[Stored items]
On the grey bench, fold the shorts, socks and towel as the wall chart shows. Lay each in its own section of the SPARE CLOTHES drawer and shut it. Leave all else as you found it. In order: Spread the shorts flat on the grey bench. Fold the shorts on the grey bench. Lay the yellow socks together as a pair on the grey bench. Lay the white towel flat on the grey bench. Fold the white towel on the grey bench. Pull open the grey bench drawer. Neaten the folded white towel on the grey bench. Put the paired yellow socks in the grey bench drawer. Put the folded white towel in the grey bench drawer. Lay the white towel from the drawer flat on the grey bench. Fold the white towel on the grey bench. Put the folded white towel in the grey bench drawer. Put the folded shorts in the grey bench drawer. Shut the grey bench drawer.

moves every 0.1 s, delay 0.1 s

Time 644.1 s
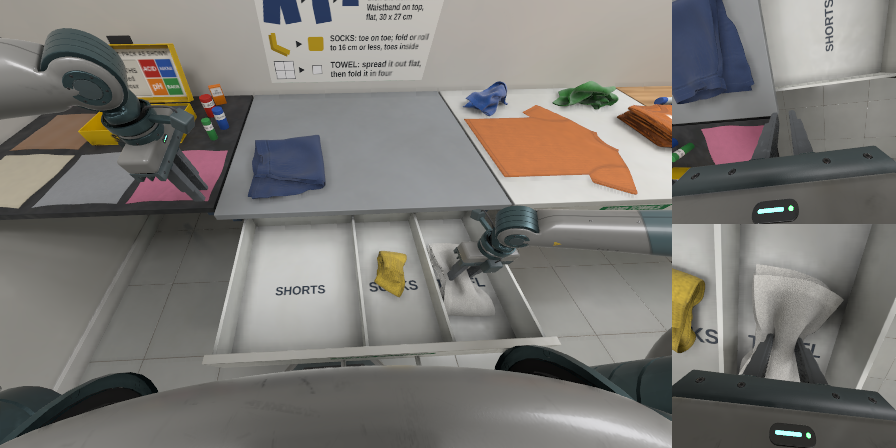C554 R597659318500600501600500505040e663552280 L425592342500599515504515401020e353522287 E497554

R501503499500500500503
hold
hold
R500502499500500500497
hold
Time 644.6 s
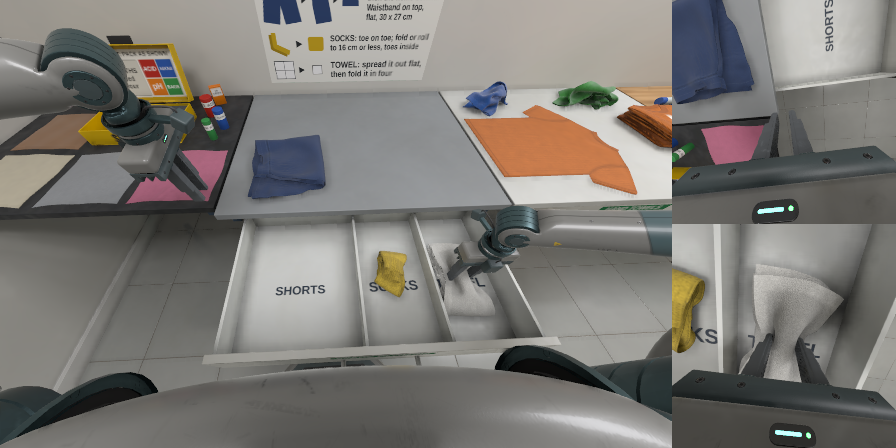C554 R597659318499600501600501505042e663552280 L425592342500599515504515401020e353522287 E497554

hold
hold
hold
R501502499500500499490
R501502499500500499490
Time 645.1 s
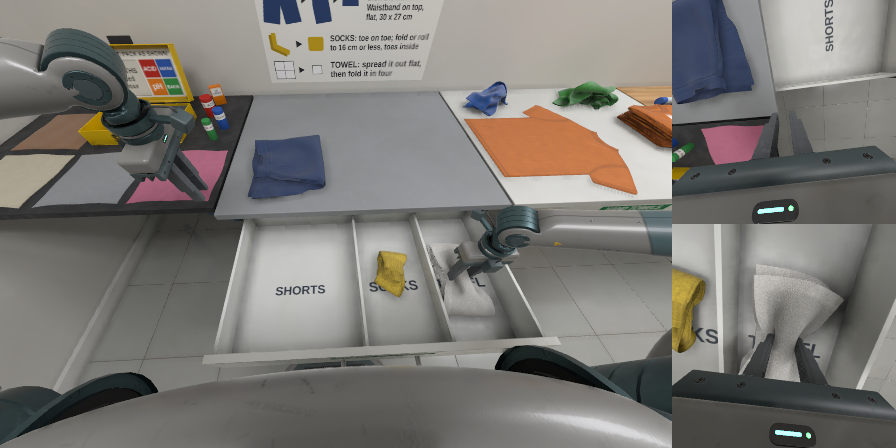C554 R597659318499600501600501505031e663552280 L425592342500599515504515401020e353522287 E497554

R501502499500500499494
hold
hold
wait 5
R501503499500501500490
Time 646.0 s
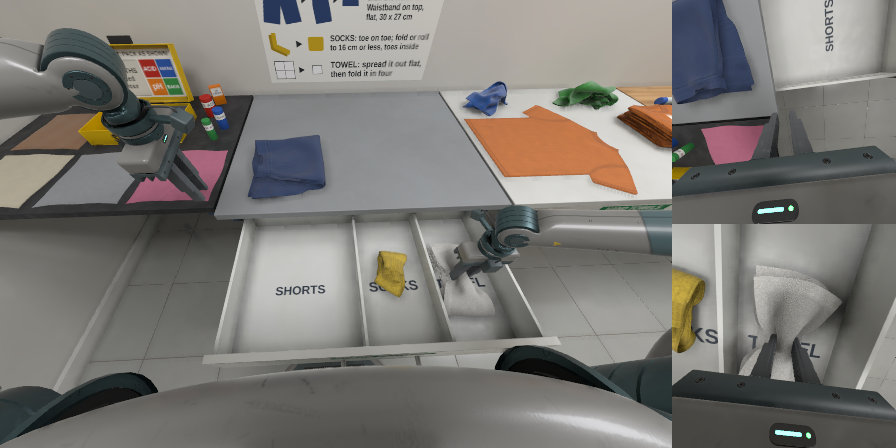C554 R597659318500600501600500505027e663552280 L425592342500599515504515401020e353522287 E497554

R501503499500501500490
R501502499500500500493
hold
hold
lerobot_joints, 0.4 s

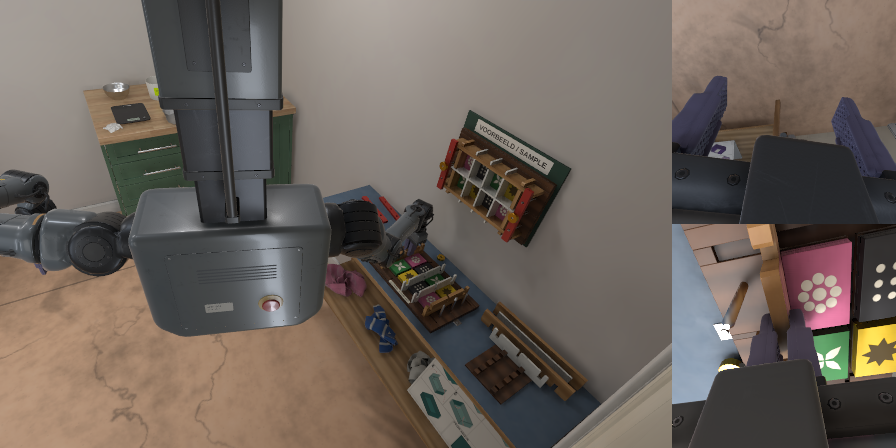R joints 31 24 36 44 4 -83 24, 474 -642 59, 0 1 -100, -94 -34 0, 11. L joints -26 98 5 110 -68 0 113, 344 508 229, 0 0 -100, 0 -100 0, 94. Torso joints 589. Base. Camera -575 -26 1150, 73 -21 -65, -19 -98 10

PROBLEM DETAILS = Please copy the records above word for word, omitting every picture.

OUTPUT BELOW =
On the grey bench, fold the shorts, socks and towel as the wall chart shows. Lay each in its own section of the SPARE CLOTHES drawer and shut it. Leave all else as you found it. In order: Spread the shorts flat on the grey bench. Fold the shorts on the grey bench. Lay the yellow socks together as a pair on the grey bench. Lay the white towel flat on the grey bench. Fold the white towel on the grey bench. Pull open the grey bench drawer. Neaten the folded white towel on the grey bench. Put the paired yellow socks in the grey bench drawer. Put the folded white towel in the grey bench drawer. Lay the white towel from the drawer flat on the grey bench. Fold the white towel on the grey bench. Put the folded white towel in the grey bench drawer. Put the folded shorts in the grey bench drawer. Shut the grey bench drawer.

moves every 0.1 s, delay 0.1 s

Time 644.1 s
C554 R597659318500600501600500505040e663552280 L425592342500599515504515401020e353522287 E497554

R501503499500500500503
hold
hold
R500502499500500500497
hold
Time 644.6 s
C554 R597659318499600501600501505042e663552280 L425592342500599515504515401020e353522287 E497554

hold
hold
hold
R501502499500500499490
R501502499500500499490
Time 645.1 s
C554 R597659318499600501600501505031e663552280 L425592342500599515504515401020e353522287 E497554

R501502499500500499494
hold
hold
wait 5
R501503499500501500490
Time 646.0 s
C554 R597659318500600501600500505027e663552280 L425592342500599515504515401020e353522287 E497554

R501503499500501500490
R501502499500500500493
hold
hold
lerobot_joints, 0.4 s

R joints 31 24 36 44 4 -83 24, 474 -642 59, 0 1 -100, -94 -34 0, 11. L joints -26 98 5 110 -68 0 113, 344 508 229, 0 0 -100, 0 -100 0, 94. Torso joints 589. Base. Camera -575 -26 1150, 73 -21 -65, -19 -98 10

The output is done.